American Psycho Based on a book by the author Bret Bet Easton Ellis. Harron said “[Ellis] It is allowed to live to see homoerotic rituals among alpha men, which are also true of sports, and these things which are prompting their intense competition and their ‘lifting their life’ s kind. Something is good, so much about the way they look at the look and gym. “

This is also Keeps a Broadway Musical.

For that and other reasons Harron said he and other filmmakers who did not expect the film to have the financial community, a newer generation. However, the gild, gives the film another apple bite, as the clips of the bateman are often tacked by users.
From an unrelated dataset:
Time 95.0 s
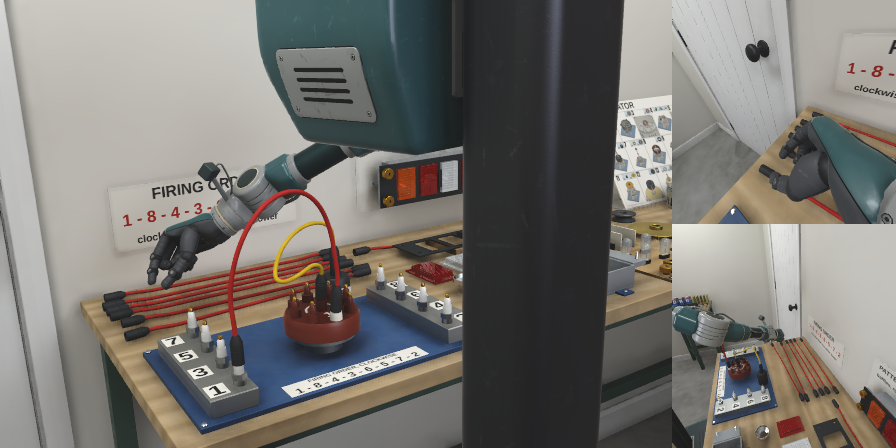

“I’m always mystified with it,” Harron said. “I don’t think that [co-writer Guinevere Turner] And I hope to take it to the Wall Street Bros, everyone else. That’s not our goal. So, are we disappointed? I’m not sure why [it happened]Because Christianity is clearly joking them. “

The film was met with criticism from feminist groups before releasing it, with some taught toxic masculinity and mistake. After all, some are sustained from that, talking about Harron’s direction. Critical Roger Ebert, at the time, wrote “he changed a novel about the blood lust in a movie about vanity.”